Если Цезарь хотел узнать, готовы ли римляне сражаться за безнадежное дело, то теперь он получил ответ, и ответ дерзкий.
Да, готовы.
Клодий вышел из дома уже после полудня. Патриция сопровождали два клиента, у каждого на кожаной перевязи висел через плечо меч; рукоятки задиристо топорщили толстую ткань плащей. Сам Клодий был в тоге и без оружия.
На улице его поджидали: едва он переступил порог, как к нему кинулась девочка, если судить по одежде и манерам - служанка. На самом деле она была уже взрослой - лет пятнадцати или шестнадцати, но маленького роста и худенькой. Девушка вложила Клодию в ладонь вощеные таблички. Патриций глянул на печать и торжествующе изломил бровь.

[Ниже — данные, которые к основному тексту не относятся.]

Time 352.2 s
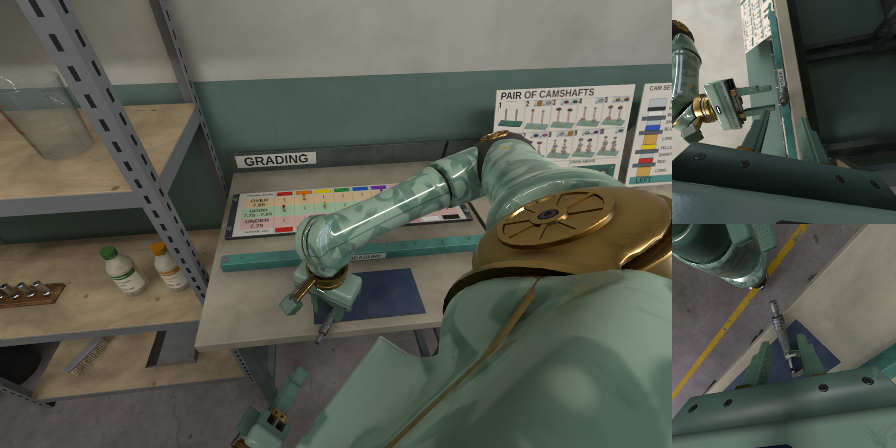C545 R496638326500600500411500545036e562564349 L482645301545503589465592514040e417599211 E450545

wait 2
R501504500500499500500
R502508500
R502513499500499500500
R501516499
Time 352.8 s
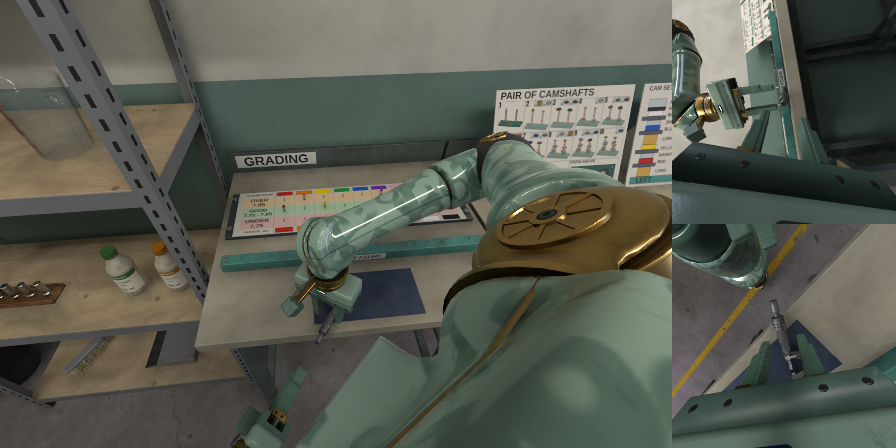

Прочитав послание, несколько мгновений смотрел куда-то мимо служанки и улыбался.
Потом тряхнул головой, глянул на девушку все так же торжествующе и сказал:
- Передай два слова: «Я буду».
- А письмо? - шепнула она, косясь на клиентов.
- Что - письмо?
- Домна просила его вернуть.
Ногтем Клодий стер несколько слов на воске, после чего вернул таблички посланнице, прибавив серебряный денарий.
- Не подведи меня, Абра! - шепнул в розовое ушко.

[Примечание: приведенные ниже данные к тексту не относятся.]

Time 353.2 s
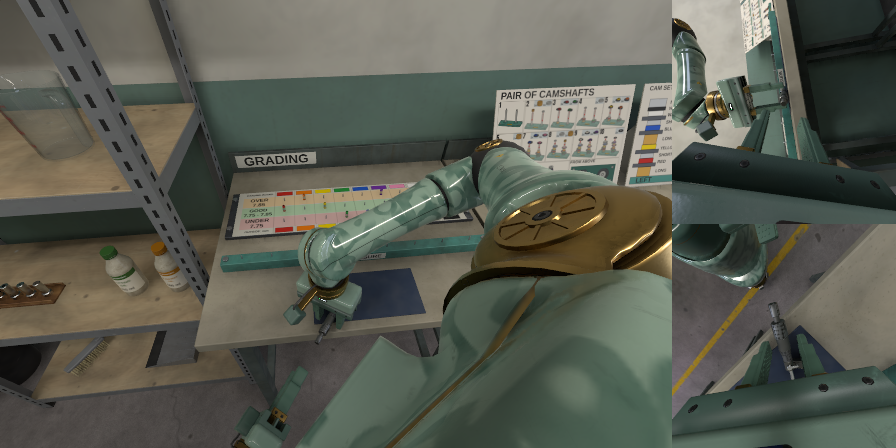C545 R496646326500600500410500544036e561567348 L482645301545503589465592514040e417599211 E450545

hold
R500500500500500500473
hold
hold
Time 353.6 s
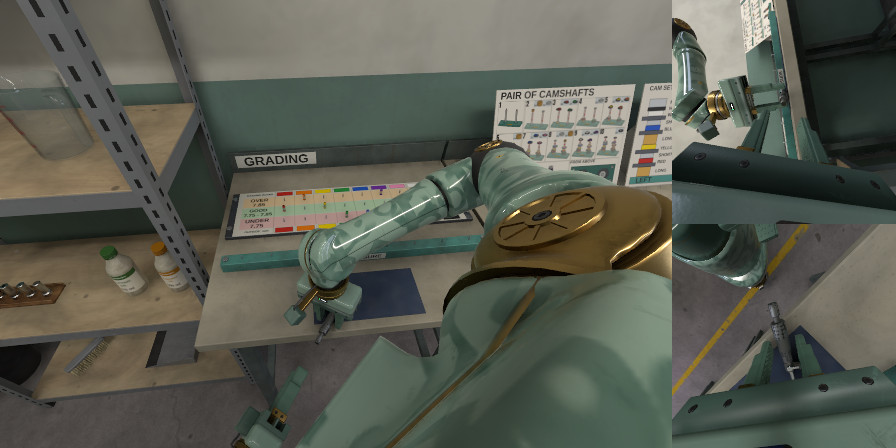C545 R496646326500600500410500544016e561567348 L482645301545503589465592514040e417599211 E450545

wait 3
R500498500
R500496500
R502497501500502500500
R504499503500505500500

Девушка покраснела, обещающе улыбнулась и вприпрыжку унеслась по улице, будто, в самом деле, была еще малым ребенком.
- Идемте, скорее! - повернулся Клодий к клиентам. - Час далеко не ранний.
- Куда нам торопиться, позволь узнать? - спросил клиент Гай. Слова он выговаривал нечетко: его губа, разбитая пару дней назад в драке, только начала подживать. - Уж не на праздник ли Доброй богини? - Он захохотал, находя шутку удачной - на таинствах Доброй богини присутствовать мужчинам строжайше запрещалось.
- А ведь точно, сегодня же Бона деа! - подхватил второй клиент. - Женщины собираются в доме претора Цезаря в Субуре, как я слышал. Хоть бы одним глазком поглядеть, что они там вытворяют.
- Я, кстати, свою конкубину[54] расспрашивал, хотел узнать, что там происходит, а она молчит, и ни гу-гу, хотя обычно трещит без умолку. У меня такое чувство, - Гай понизил голос, - что она ничегошеньки не помнит. Такое может быть?
- Не может, - отозвался Клодий. - Им просто стыдно рассказывать, что там творится. Если не веришь, спроси у Цицерона, мы к нему как раз направляемся.
- Цицерон, что, баба? - еще громче заржал Гай.
- Нет, но он утверждает, что знает все на свете.
Цицерон только что купил дом у богача Красса.
Дома на Палатине в тот год стоили безумно дорого. Цицерону казалось, что после этой покупки все его осуждают и все завидуют - одновременно.
Привратник, похожий на большого лохматого пса, открыл перед гостями дверь. Атрий украшали четыре колонны, по краю отверстия в потолке шел узорный фриз. На зиму отверстие затянули тентом, и потому в атрии было темновато. Но даже в полумраке сиял золотом шлем статуи Минервы.
Едва гости явились, как в атрий вышла Теренция. За ее спиной маячила служанка с трехлетним Марком на руках. Малыш был занят: он пыхтел от старания, пытаясь сорвать с шеи золотой амулет.
- Рано что-то вы пожаловали, доблестные мужи, - проговорила матрона с издевкой в голосе. - Обед у нас подают только после захода солнца - у мужа плохой желудок, и он заботится о своем здоровье, в отличие от беззаботных гуляк, которые готовы набивать брюхо с утра жирными колбасами и ветчиной.